Article from Crocker Art Museum's member magazine, ArtLetter
Enameling -- the art of fusing glass to metal through a high-temperature firing process -- gained widespread popularity in the United States in last half of the 20th century. In the first decades of the 21st, artists throughout the country continue to explore enamel in a variety of forms, finding new meaning and rich expressive potential in the vibrant color and layered depth of this time-honored medium.
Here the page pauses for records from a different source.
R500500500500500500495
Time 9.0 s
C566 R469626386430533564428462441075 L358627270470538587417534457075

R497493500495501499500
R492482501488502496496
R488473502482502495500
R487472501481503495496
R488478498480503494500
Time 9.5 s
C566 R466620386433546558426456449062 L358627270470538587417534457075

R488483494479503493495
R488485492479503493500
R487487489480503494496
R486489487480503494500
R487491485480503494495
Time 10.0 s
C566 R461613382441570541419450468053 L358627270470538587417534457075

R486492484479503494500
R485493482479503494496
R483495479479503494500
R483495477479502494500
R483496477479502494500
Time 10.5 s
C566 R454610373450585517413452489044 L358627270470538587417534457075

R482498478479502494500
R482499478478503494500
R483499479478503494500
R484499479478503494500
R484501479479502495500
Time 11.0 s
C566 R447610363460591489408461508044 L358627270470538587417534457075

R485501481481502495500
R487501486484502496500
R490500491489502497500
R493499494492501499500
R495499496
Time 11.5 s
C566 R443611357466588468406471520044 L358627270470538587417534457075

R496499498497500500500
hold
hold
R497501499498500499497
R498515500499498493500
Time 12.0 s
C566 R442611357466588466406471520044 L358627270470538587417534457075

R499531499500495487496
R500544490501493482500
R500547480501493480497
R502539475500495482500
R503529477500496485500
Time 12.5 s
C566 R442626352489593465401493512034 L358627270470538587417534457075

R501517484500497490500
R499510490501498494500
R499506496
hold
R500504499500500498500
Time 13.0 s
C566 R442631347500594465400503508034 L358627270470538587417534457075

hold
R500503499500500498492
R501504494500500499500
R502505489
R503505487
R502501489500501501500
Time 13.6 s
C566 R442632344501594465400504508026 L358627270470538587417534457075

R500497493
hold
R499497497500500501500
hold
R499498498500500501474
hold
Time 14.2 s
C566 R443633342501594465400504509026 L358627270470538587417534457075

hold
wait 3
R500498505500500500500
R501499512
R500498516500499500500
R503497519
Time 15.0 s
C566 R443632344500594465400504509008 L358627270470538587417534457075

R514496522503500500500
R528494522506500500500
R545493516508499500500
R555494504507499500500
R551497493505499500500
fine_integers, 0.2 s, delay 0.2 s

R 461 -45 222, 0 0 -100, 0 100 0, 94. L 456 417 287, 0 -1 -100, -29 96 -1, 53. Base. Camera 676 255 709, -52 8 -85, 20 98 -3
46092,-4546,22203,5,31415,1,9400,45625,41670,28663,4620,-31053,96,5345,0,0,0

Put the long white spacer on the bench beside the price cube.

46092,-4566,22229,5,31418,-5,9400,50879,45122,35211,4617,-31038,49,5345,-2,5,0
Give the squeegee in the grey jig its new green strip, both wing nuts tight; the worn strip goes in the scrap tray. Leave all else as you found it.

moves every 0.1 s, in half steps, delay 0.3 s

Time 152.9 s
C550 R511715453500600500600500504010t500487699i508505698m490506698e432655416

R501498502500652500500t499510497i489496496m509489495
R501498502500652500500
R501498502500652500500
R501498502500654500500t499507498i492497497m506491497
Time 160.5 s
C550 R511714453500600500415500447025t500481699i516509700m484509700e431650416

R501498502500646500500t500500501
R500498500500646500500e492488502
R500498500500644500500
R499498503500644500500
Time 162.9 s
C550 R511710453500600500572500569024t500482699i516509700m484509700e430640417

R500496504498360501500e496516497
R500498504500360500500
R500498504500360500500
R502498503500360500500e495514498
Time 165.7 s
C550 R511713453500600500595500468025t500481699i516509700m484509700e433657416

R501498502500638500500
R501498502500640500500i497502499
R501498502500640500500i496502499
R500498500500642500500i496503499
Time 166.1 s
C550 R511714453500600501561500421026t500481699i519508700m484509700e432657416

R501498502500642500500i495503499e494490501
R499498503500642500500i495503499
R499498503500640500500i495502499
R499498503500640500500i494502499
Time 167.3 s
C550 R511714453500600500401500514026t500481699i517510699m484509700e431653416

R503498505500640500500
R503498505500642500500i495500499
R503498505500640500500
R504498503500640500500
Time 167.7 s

The first nationally traveling exhibition to survey this dynamic field in more than fifty years, Little Dreams in Glass and Metal is organized by the Los Angeles-based Enamel Arts Foundation. Little Dreams takes its title from a phrase the artist Karl Drerup used to describe the extraordinary properties of his medium: "I appreciate knowing when someone derives joy from the long hours I spend in making these little dreams out of glass and metal." The show includes 121 works from the Foundation's collection of modern and contemporary enamels.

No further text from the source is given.